Which LLMs and which versions?
All. Of. Them. It's quite literally what they do because they are optimistic text generators. Not correct or accurate text generators.
This really grinds my gears. The technology is inherently faulty, but the relentless optimism of its future subtly hiding that by making it the user's mistake instead.
Oh you got a wrong answer? Did you try the new OpenAI v999? Did you prompt it correctly? Its definitely not the model, because it worked for me once last night..
> it worked for me once last night..
This !
Yeah, it probably "worked for me" because they spent a gazillion hours engaging in what the LLM fanbois call "prompt engineering", but you and I would call "engaging in endless iterative hacky work-arounds until you find a prompt that works".

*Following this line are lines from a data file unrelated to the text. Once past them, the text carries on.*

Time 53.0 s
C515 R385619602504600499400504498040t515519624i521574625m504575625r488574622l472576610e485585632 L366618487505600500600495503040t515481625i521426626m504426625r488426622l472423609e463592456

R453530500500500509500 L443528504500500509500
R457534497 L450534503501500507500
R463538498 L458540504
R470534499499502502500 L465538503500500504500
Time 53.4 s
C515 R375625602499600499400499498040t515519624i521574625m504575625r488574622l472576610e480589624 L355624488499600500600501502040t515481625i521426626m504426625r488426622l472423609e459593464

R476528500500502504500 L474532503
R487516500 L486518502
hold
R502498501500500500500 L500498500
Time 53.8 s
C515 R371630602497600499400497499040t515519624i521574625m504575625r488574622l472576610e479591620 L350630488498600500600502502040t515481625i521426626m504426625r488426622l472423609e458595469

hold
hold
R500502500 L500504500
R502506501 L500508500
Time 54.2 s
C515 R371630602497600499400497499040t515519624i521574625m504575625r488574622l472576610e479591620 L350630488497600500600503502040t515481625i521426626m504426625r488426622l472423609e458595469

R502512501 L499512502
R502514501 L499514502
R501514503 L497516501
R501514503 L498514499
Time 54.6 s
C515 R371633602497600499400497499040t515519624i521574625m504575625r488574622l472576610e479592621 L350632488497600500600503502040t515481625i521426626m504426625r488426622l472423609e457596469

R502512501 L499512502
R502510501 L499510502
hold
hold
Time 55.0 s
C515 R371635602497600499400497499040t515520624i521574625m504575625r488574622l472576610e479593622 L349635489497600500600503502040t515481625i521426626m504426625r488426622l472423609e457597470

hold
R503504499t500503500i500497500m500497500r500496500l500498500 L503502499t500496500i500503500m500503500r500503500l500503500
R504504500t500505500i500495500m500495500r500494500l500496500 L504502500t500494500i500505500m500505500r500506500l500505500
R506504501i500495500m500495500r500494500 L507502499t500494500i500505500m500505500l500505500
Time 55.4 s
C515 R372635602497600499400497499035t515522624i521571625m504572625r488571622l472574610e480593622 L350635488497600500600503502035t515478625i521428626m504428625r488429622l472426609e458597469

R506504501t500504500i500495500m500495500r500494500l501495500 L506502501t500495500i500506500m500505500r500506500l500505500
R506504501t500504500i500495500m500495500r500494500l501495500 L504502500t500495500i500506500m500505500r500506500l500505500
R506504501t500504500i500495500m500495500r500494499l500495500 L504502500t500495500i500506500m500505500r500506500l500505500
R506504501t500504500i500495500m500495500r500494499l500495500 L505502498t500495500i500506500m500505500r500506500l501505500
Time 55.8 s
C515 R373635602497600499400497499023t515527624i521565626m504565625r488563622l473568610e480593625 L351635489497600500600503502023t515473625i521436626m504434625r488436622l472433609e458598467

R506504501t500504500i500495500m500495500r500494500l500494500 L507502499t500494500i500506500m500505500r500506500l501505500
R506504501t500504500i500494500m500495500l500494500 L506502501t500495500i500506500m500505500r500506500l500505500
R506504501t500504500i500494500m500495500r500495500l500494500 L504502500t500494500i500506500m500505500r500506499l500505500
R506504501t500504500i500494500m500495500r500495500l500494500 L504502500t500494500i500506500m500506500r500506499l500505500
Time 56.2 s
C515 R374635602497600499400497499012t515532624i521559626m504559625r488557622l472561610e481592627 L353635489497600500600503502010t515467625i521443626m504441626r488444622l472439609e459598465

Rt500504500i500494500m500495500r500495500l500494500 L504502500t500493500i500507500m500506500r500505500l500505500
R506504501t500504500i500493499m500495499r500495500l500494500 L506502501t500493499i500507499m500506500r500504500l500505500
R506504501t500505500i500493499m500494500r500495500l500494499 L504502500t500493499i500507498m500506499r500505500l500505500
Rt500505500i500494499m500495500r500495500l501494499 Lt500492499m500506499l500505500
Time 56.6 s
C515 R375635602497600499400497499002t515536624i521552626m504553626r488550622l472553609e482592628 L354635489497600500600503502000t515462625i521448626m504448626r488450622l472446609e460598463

Unless its something extremely simple, the chances of an LLM giving you a workable answer on the first attempt is microscopic.
Most optimistic text generators do not consider repeating the stuff that was already rejected a desireable path forward. It might be the only path forward they’re aware of though.
In some contexts I got ChatGPT to answer "I don't know" when I crafted a very specific prompt about not knowing being and acceptable and preferable answer to bullshitting. But it's hit and miss, and doesn't always work; it seems LLMs simply aren't trained to model admittance of ignorance, they almost always want to give a positive and confident answer.